Drodzy Zmorsowani :) Kochane Foczki, Morsy i Przyjaciele! Pozwólcie, że w imieniu mojego serdecznego Kumpla Kuby Ostasz poproszę Was o jeden procent podatku:) Kuba to niezwykły chłopak. Mimo choroby nie podaje się! walczy! Jest naszym zagorzałym sympatykiem:) Jeśli możecie bardzo proszę wesprzyjcie mojego Małego Przyjaciela, bo Jego rehabilitacja wymaga ogromnych nakładów finansowych. Z góry w imieniu Kuby, Jego rodziców i własnym z serca dziękuję:) tete
Zresztą najlepiej jak zacytuję Ewę wspaniałą Mamę Kuby :))
"Zaczął się kolejny okres rozliczeń podatkowych. Jeszcze raz z serca
dziękujemy wszystkim, którzy swój 1% w 2013 roku podatku przekazali dla
Kuby. Niestety fundacja nie udostępnia nam informacji o darczyńcach, dlatego choć bardzo byśmy chcieli nie możemy podziękować każdemu z osobna.

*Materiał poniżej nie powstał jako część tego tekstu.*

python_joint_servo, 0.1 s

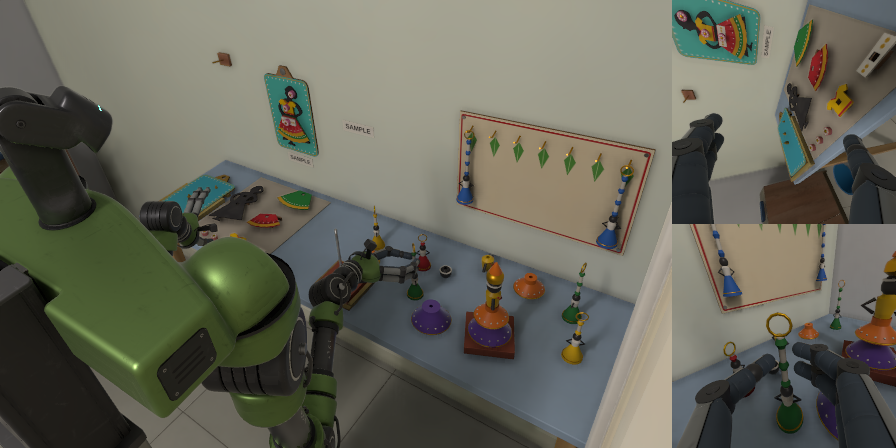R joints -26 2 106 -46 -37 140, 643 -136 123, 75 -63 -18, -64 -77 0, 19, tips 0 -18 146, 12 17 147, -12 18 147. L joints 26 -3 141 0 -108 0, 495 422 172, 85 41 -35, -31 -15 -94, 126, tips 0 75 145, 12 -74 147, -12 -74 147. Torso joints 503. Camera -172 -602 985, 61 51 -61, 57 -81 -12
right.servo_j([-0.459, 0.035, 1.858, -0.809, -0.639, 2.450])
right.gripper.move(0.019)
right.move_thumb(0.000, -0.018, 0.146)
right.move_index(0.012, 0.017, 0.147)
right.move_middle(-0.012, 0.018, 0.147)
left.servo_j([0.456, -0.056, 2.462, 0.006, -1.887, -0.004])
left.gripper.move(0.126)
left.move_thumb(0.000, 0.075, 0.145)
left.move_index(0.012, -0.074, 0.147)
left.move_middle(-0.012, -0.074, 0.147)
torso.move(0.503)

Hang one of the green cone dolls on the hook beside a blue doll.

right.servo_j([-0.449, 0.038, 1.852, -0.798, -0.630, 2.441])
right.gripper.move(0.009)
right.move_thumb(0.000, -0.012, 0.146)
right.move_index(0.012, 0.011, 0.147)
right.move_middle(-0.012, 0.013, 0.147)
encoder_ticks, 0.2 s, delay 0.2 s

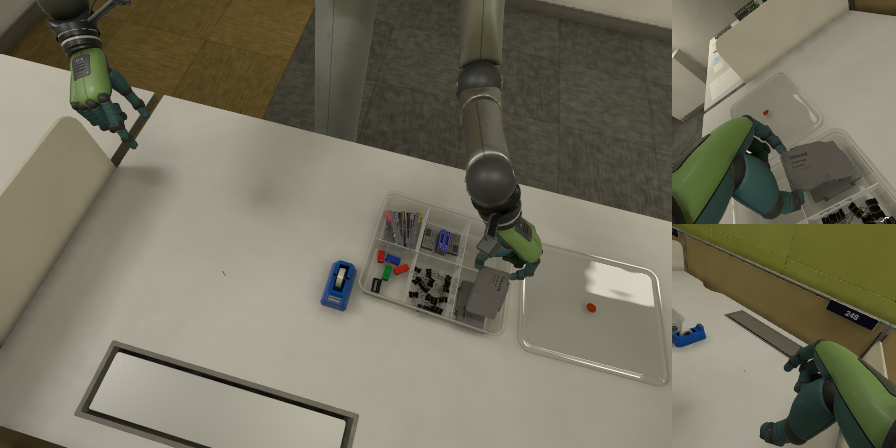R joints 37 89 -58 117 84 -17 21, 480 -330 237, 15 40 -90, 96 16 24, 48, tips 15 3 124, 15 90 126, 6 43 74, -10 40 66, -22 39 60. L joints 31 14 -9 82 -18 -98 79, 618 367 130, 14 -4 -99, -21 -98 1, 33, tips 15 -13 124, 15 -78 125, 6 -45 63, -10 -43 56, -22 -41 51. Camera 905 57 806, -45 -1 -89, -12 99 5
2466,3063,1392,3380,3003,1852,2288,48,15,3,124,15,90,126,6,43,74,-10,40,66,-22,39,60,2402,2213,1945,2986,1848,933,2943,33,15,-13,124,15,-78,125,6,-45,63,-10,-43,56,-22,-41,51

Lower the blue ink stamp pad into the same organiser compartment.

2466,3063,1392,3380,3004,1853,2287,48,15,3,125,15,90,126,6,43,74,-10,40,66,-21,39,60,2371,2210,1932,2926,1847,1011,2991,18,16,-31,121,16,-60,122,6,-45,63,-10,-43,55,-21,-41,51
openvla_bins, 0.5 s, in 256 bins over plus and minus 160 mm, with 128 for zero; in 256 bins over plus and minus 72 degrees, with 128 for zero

Zebrane w ubiegłym roku pieniądze przeznaczymy na rehabilitację,
najprawdopodobniej konieczny będzie też zakup nowego wózka gdyż wszystko
wskazuje na to, że wkrótce Kuba wyrośnie ze starego.
Ortezy, które
umożliwiają pionizację i chodzenie udało nam się jeszcze wydłużyć, ale
1% podatku za rok 2013 trafi do nas dopiero przy końcu października,
jeśli zechcecie wspomóc Kubę rozliczając PIT y dołożycie cegiełkę do
rehabilitacji i aparatów, dzięki, którym może on oglądać świat nie tylko
z pozycji wózka, może jak mówi trenować chodzenie i choć to dla niego
ogromny wysiłek to każdy nawet najmniejszy sukces motywuje do walki i
daje poczucie wygranej.
Kuba, na co dzień porusza się na wózku, ale
ma marzenia jak każde zdrowe dziecko…jak każdy z nas... marzenia małe i
duże, niektóre szalone (jak skok ze spadochronem) i jedno to największe,
niezmienne od lat wzmocnić nogi na tyle żeby „zaczęły go słuchać”. Jak
każde dziecko chodzi do szkoły, odrabia lekcje, spotyka się z kolegami
tylko na zabawę ma trochę mniej czasu, bo w jego życie wpisana jest
rehabilitacja. Chce żyć aktywnie, jak chłopcy w jego wieku…pływa, ściga
się na wózkach, ostatnio spróbował też swoich sił na dualski (narty dla
niepełnosprawnych). Kuba na ogół zaraża uśmiechem, jestem szczęściarzem
mówi, ale bywa, że się buntuje, coś go smuci…jak każdy ma swoje gorsze
dni. Chce być samodzielny, niezależny, dlatego już teraz prosi o pomoc
tylko wtedy, kiedy naprawdę jest ona niezbędna.
Jeśli nie wiecie
jeszcze, co zrobić z 1% swojego podatku to proszę pomyślcie o
Kubie…będziemy wdzięczni za każdą nawet najdrobniejszą wpłatę.
Szepnijcie słowo znajomym, może ktoś mógłby pomóc w rozdawaniu wizytówek
z danymi Kuby potrzebnymi do wypełnienia formularza PIT (proszę o
informację, prześlę pocztą)
1% Twojego podatku to kolejny krok Kubusia ku przyszłości…to nie są puste słowa…bez Waszej pomocy nie dalibyśmy rady".